The risk management compact seminars provide you with the necessary tools for setting up and further developing the risk management system in your company. A well-functioning risk management system includes the following three elements in particular:
Risk strategy + risk inventory and Risk workshop + Risk manual
Limit system and risk report with ICAAP and ILAAP
Stress tests and risk-bearing capacity
Pursuant to § 91 para. 2 AktG, you as the executive board of an AG must take suitable measures, in particular set up a monitoring system, with which you can recognise developments that endanger the continued existence of the company at an early stage.

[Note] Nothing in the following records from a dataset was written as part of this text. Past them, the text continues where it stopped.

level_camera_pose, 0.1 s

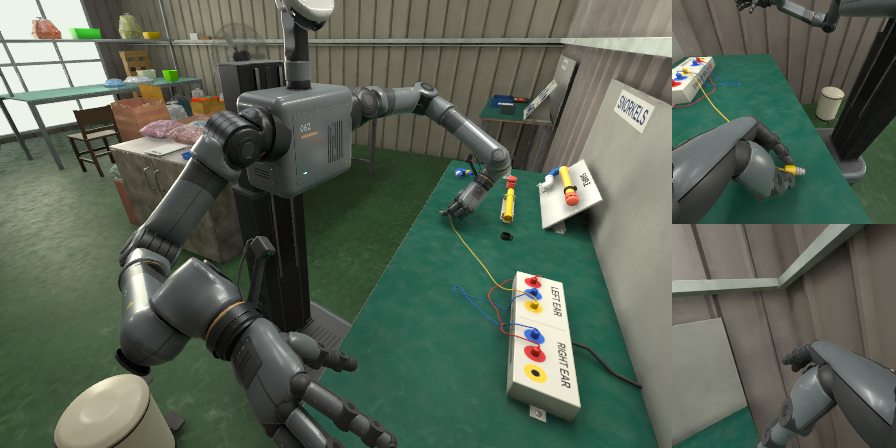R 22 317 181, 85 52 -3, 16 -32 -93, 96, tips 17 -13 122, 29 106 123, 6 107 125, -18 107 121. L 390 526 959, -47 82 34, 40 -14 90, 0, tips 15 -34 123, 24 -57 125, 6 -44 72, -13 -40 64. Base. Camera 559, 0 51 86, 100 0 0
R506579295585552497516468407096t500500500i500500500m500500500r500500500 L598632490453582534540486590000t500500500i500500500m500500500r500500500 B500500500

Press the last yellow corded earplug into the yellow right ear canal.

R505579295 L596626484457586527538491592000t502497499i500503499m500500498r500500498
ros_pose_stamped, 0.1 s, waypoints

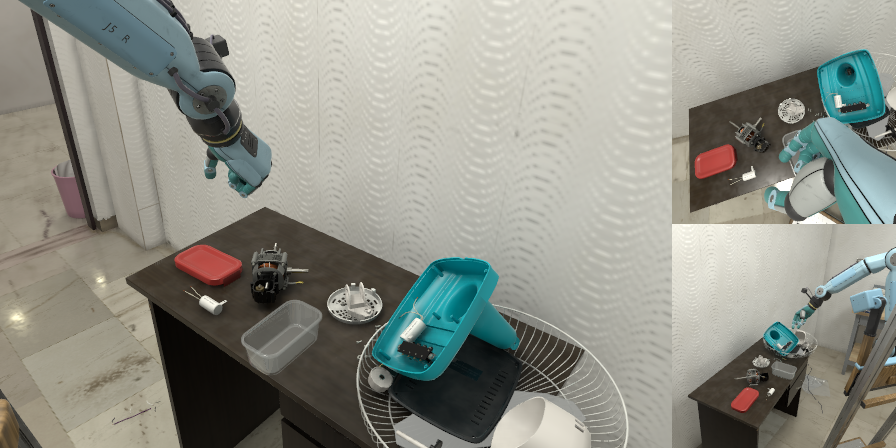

In the case of listed AGs, your auditor has to assess within the framework of the audit of the annual financial statements pursuant to § 317 para. 4 HGB whether you, as the executive board, have taken the measures required under § 91 para. 2 AktG (“early risk detection system”) in a suitable form. It must also be assessed whether the monitoring system to be set up in accordance with this can fulfil its tasks. Your auditor must report on the results of his audit in the audit report in accordance with section 321 (4) HGB.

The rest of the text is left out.